UNet¶

class mmocr.models.common.UNet(in_channels=3, base_channels=64, num_stages=5, strides=(1, 1, 1, 1, 1), enc_num_convs=(2, 2, 2, 2, 2), dec_num_convs=(2, 2, 2, 2), downsamples=(True, True, True, True), enc_dilations=(1, 1, 1, 1, 1), dec_dilations=(1, 1, 1, 1), with_cp=False, conv_cfg=None, norm_cfg={'type': 'BN'}, act_cfg={'type': 'ReLU'}, upsample_cfg={'type': 'InterpConv'}, norm_eval=False, dcn=None, plugins=None, init_cfg=[{'type': 'Kaiming', 'layer': 'Conv2d'}, {'type': 'Constant', 'layer': ['_BatchNorm', 'GroupNorm'], 'val': 1}])[source]¶

UNet backbone. U-Net: Convolutional Networks for Biomedical Image Segmentation. https://arxiv.org/pdf/1505.04597.pdf

Parameters

in_channels (int) – Number of input image channels. Default” 3.
base_channels (int) – Number of base channels of each stage. The output channels of the first stage. Default: 64.
num_stages (int) – Number of stages in encoder, normally 5. Default: 5.
strides (Sequence[int 1 | 2]) – Strides of each stage in encoder. len(strides) is equal to num_stages. Normally the stride of the first stage in encoder is 1. If strides[i]=2, it uses stride convolution to downsample in the correspondence encoder stage. Default: (1, 1, 1, 1, 1).
enc_num_convs (Sequence[int]) – Number of convolutional layers in the convolution block of the correspondence encoder stage. Default: (2, 2, 2, 2, 2).
dec_num_convs (Sequence[int]) – Number of convolutional layers in the convolution block of the correspondence decoder stage. Default: (2, 2, 2, 2).
downsamples (Sequence[int]) – Whether use MaxPool to downsample the feature map after the first stage of encoder (stages: [1, num_stages)).

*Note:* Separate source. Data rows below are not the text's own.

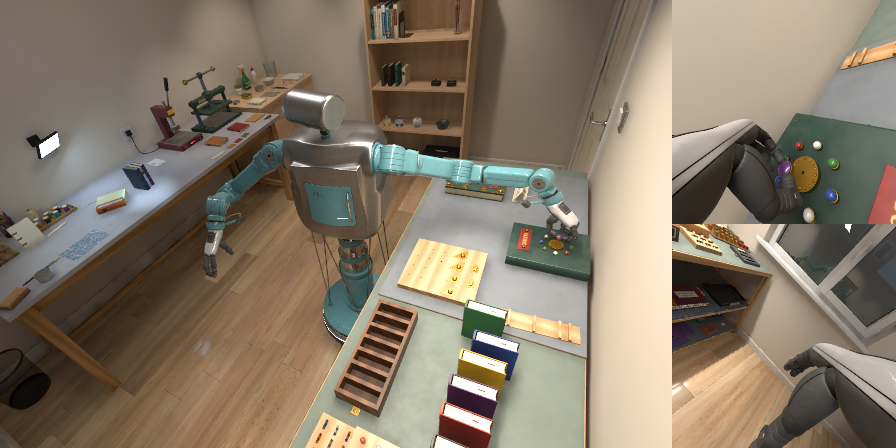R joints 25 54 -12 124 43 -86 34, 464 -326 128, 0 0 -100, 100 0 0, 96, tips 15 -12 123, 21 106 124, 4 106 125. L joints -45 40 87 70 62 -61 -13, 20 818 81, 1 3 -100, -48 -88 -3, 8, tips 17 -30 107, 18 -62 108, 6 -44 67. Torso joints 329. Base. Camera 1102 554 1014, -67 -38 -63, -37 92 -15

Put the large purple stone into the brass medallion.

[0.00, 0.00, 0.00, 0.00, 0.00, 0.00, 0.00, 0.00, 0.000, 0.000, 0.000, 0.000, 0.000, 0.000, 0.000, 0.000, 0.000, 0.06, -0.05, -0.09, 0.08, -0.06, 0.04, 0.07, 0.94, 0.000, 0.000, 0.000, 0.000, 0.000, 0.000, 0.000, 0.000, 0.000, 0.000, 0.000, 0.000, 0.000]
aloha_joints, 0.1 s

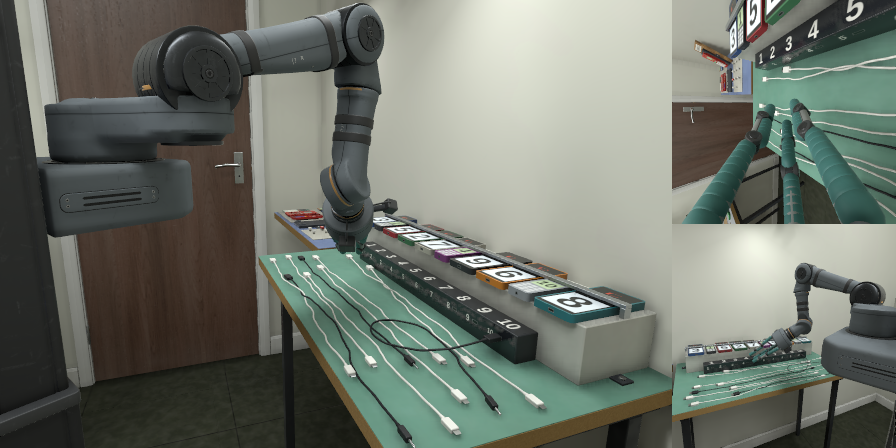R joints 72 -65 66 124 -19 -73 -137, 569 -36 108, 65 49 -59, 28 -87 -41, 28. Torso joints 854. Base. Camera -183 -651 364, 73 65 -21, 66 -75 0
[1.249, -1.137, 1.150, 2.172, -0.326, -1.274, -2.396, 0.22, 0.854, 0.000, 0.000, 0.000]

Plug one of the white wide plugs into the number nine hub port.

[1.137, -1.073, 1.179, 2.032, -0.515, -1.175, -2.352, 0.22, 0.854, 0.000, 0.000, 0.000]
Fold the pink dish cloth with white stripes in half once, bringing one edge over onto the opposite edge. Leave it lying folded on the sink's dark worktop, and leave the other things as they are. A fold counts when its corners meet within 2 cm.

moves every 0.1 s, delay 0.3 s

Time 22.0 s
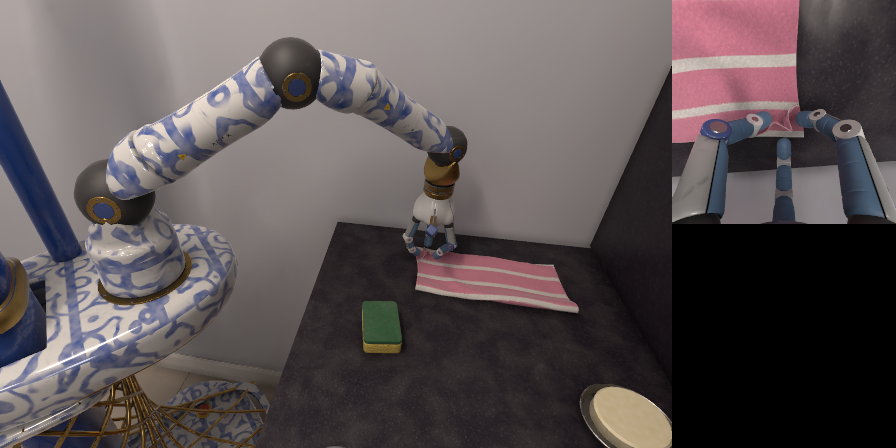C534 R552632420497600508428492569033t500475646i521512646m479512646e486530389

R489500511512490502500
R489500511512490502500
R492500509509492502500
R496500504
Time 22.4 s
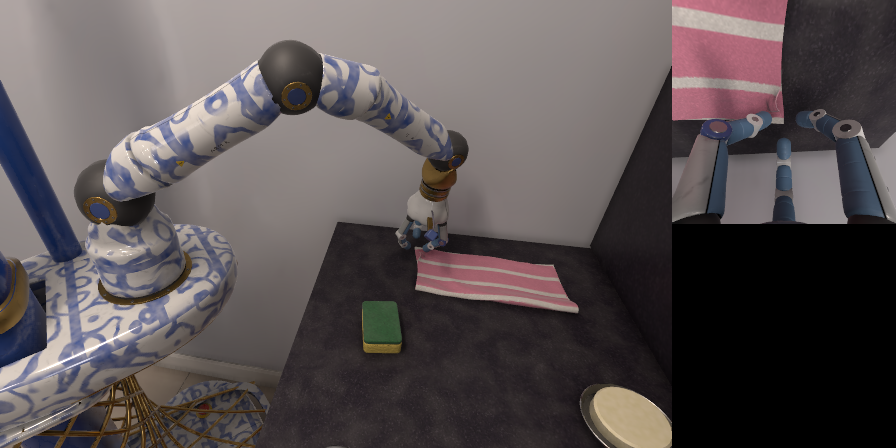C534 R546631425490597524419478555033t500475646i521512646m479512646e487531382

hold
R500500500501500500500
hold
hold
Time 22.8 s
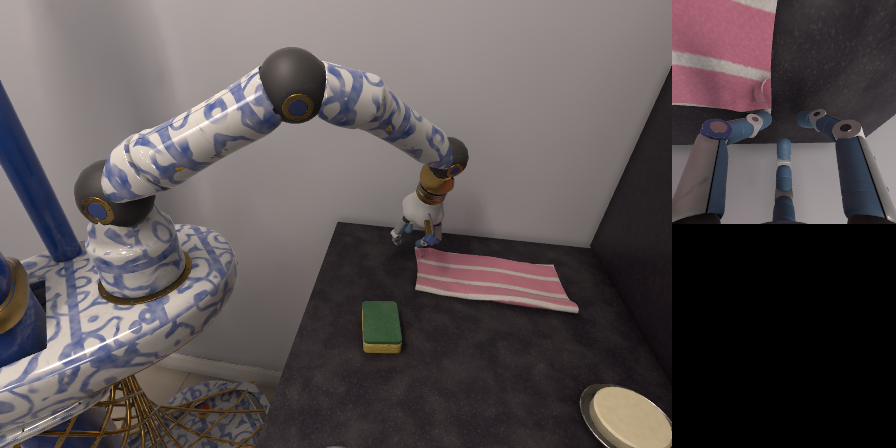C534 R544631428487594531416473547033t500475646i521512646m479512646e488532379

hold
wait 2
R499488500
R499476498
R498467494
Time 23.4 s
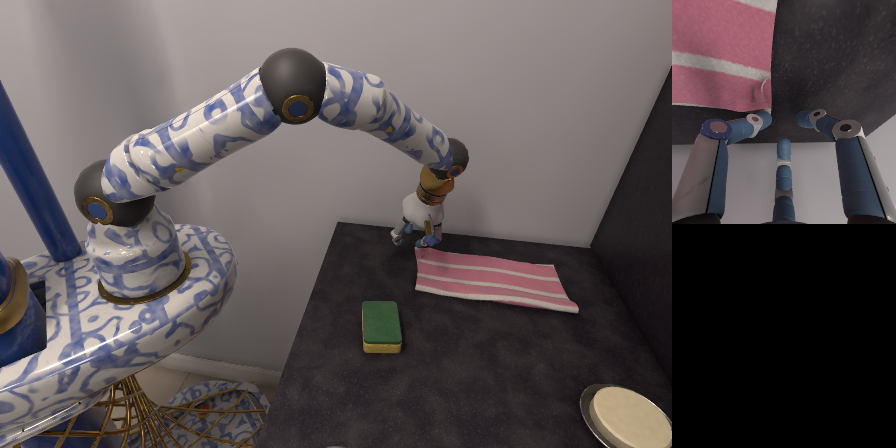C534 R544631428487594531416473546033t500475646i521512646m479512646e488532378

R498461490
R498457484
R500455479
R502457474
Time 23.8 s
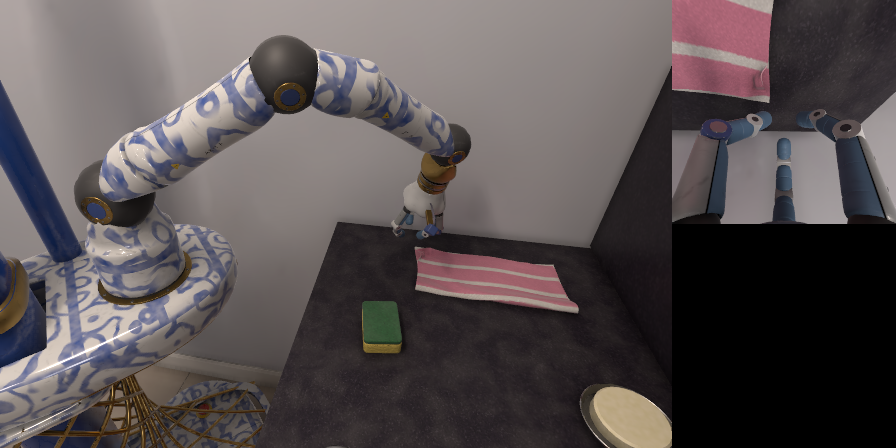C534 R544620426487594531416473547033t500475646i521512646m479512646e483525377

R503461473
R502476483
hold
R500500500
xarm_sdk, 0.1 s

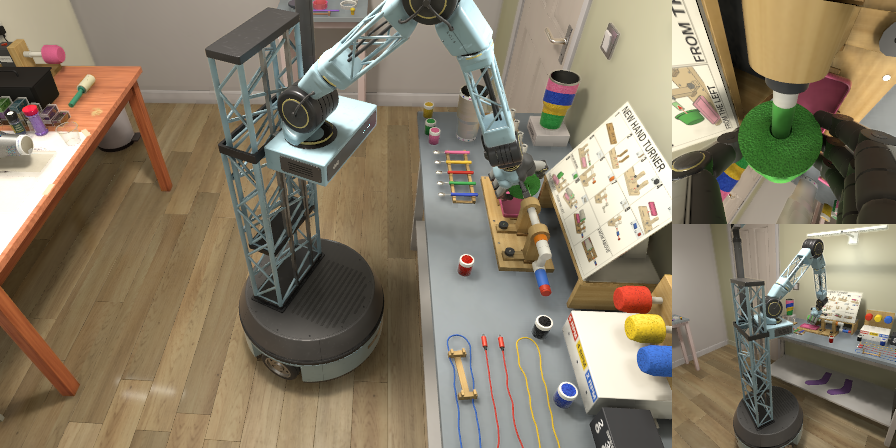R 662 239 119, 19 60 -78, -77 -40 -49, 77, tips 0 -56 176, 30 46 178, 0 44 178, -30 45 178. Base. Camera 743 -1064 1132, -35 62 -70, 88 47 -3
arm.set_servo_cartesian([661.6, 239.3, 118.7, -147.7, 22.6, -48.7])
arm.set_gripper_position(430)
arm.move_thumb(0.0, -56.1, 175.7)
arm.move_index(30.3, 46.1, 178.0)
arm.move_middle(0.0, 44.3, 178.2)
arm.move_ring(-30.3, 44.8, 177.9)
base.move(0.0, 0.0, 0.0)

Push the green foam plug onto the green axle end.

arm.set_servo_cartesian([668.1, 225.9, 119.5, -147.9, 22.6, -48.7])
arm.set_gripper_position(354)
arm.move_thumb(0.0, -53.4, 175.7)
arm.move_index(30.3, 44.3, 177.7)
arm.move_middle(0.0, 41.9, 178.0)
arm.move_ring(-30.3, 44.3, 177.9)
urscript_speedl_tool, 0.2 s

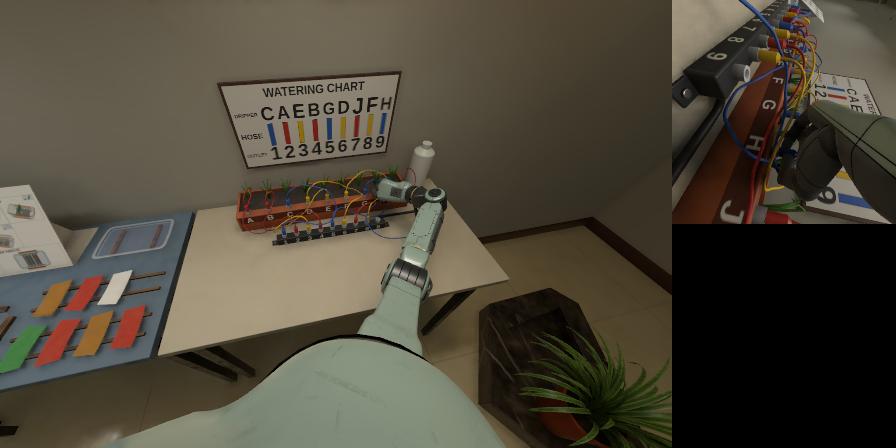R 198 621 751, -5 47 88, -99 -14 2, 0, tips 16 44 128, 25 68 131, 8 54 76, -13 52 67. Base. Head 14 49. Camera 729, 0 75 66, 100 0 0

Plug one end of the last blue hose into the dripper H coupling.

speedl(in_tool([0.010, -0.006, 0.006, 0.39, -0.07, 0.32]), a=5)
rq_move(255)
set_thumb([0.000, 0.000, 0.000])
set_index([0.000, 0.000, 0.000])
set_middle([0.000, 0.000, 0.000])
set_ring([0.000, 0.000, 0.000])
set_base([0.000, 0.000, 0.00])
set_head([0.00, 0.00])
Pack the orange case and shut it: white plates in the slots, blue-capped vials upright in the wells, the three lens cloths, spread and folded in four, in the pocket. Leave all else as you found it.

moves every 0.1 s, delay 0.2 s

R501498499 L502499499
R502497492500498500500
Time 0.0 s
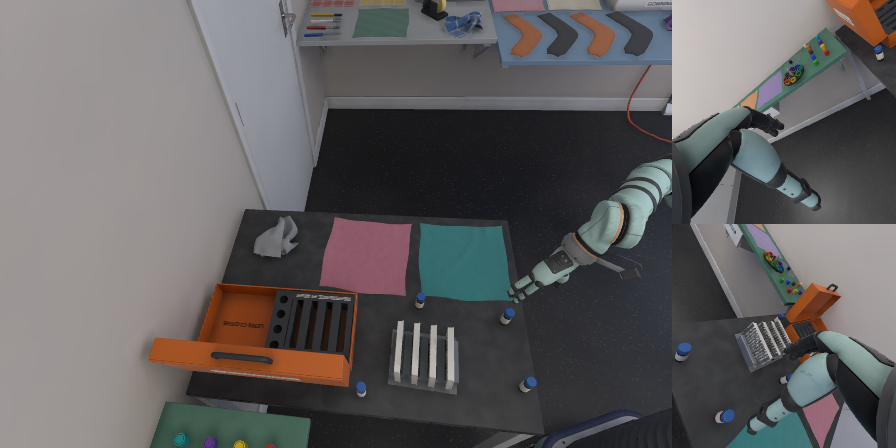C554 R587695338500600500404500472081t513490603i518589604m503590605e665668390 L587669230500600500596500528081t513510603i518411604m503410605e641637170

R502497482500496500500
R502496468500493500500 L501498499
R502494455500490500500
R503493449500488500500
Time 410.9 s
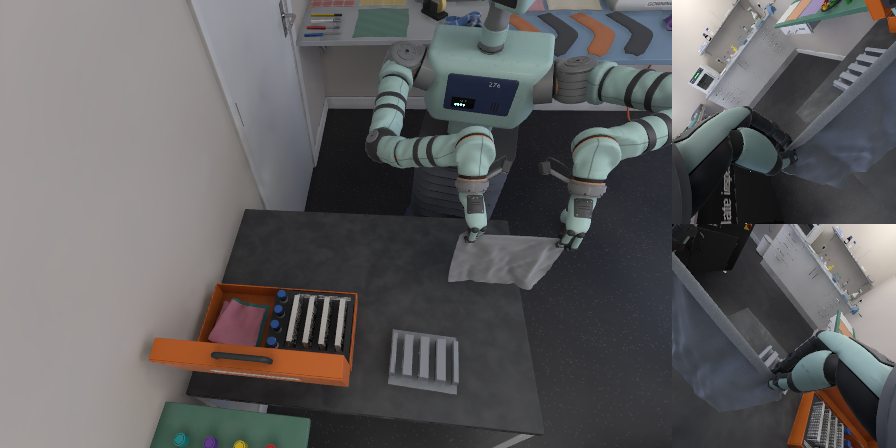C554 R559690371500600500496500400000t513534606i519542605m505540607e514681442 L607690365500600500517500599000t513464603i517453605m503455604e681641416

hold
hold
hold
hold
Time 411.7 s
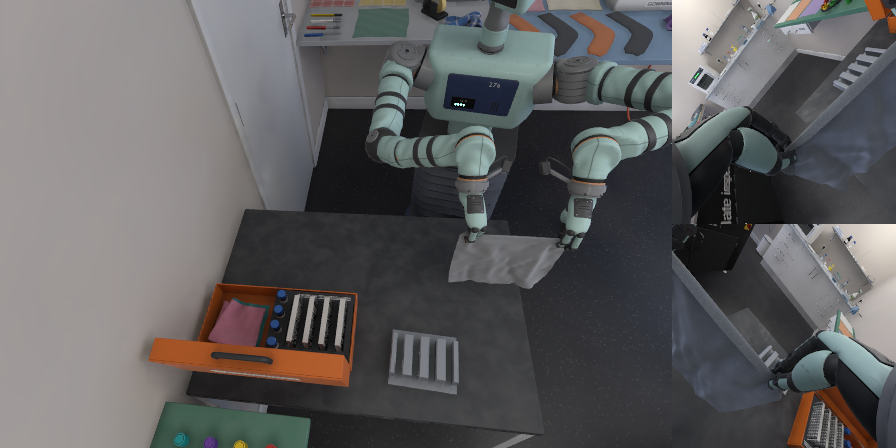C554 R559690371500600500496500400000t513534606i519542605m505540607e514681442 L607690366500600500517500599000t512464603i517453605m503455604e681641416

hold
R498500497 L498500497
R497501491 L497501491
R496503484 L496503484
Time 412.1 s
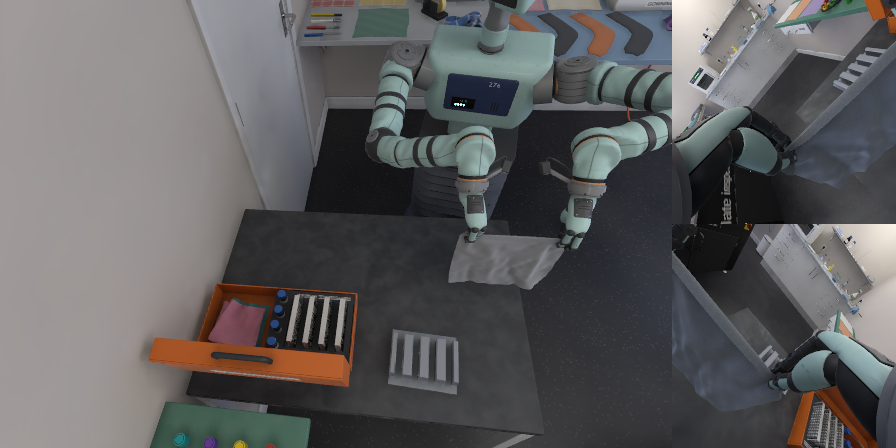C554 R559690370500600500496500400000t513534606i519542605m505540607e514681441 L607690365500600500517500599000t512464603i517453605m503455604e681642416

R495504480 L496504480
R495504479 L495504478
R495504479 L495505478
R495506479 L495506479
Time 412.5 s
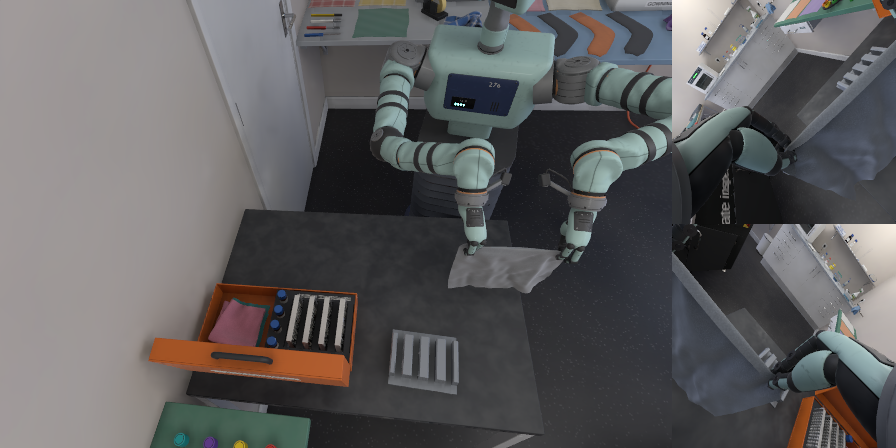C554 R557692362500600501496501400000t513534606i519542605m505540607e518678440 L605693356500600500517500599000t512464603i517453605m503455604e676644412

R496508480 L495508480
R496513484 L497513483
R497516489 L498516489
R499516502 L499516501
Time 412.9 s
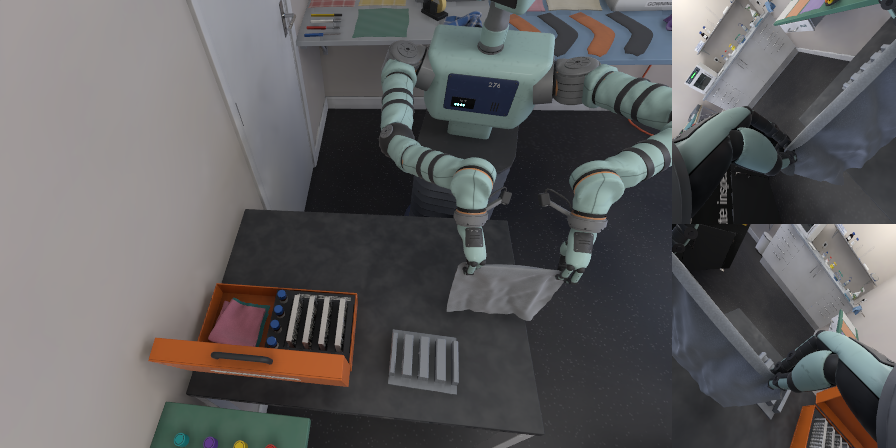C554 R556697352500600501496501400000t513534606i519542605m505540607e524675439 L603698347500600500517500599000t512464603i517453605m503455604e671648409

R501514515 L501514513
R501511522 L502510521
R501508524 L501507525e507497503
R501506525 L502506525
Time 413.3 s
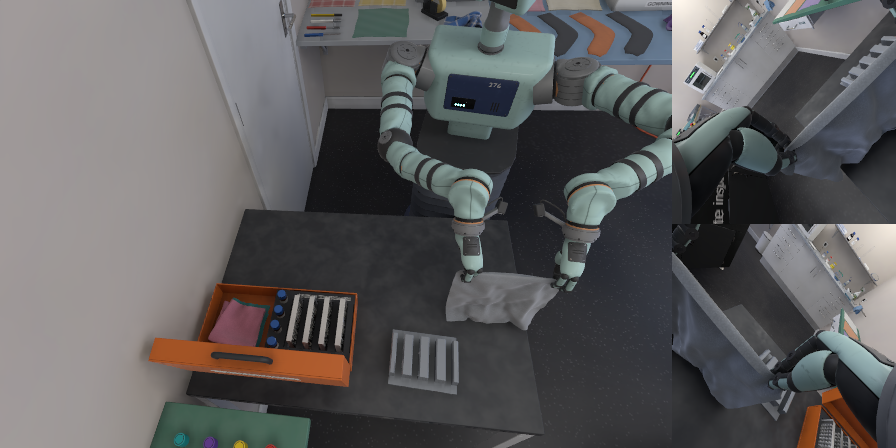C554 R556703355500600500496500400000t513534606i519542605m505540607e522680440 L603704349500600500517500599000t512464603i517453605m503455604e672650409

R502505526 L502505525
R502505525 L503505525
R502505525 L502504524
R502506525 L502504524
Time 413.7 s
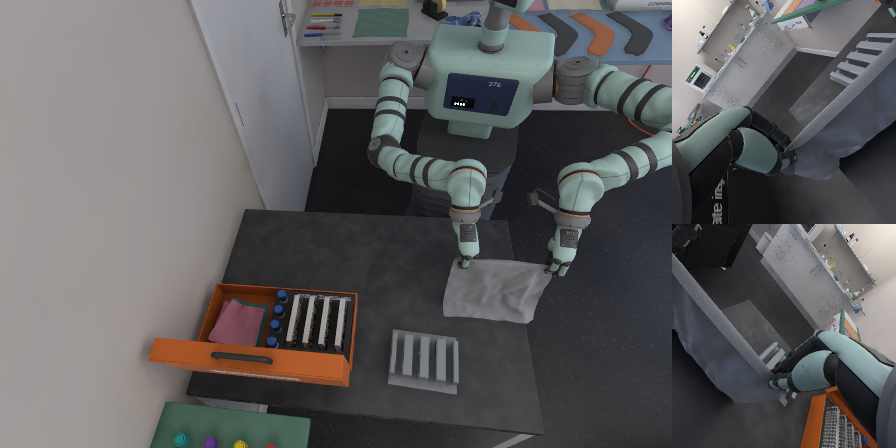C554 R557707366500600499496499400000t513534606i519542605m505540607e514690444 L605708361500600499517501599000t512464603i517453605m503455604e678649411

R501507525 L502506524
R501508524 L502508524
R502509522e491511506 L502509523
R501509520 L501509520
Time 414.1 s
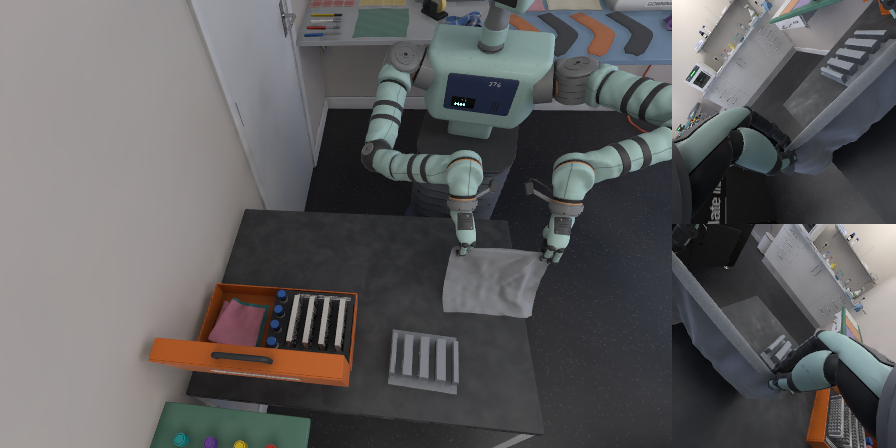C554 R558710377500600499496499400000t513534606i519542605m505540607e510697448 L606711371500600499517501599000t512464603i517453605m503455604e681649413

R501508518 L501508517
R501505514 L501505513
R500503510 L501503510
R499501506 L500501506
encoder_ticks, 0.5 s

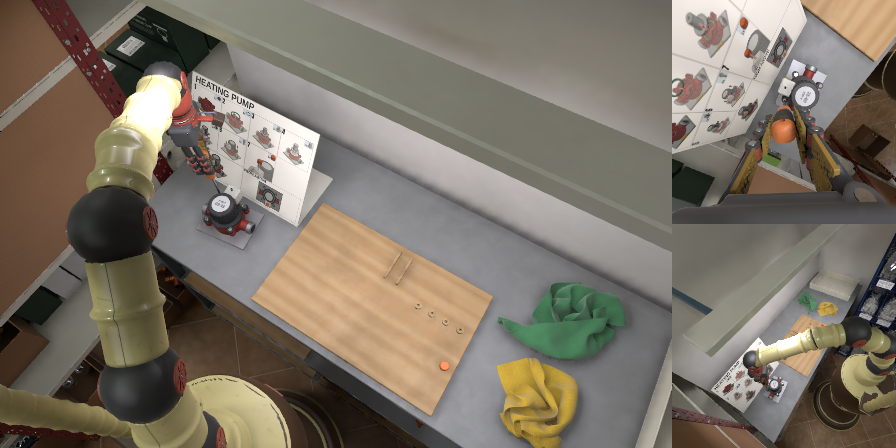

If the correspondence encoder stage use stride convolution (strides[i]=2), it will never use MaxPool to downsample, even downsamples[i-1]=True. Default: (True, True, True, True).
enc_dilations (Sequence[int]) – Dilation rate of each stage in encoder. Default: (1, 1, 1, 1, 1).
dec_dilations (Sequence[int]) – Dilation rate of each stage in decoder. Default: (1, 1, 1, 1).
with_cp (bool) – Use checkpoint or not. Using checkpoint will save some memory while slowing down the training speed. Default: False.
conv_cfg (dict | None) – Config dict for convolution layer. Default: None.
norm_cfg (dict | None) – Config dict for normalization layer. Default: dict(type=’BN’).
act_cfg (dict | None) – Config dict for activation layer in ConvModule. Default: dict(type=’ReLU’).
upsample_cfg (dict) – The upsample config of the upsample module in decoder. Default: dict(type=’InterpConv’).
norm_eval (bool) – Whether to set norm layers to eval mode, namely, freeze running stats (mean and var). Note: Effect on Batch Norm and its variants only. Default: False.
dcn (bool) – Use deformable convolution in convolutional layer or not. Default: None.
plugins (dict) – plugins for convolutional layers. Default: None.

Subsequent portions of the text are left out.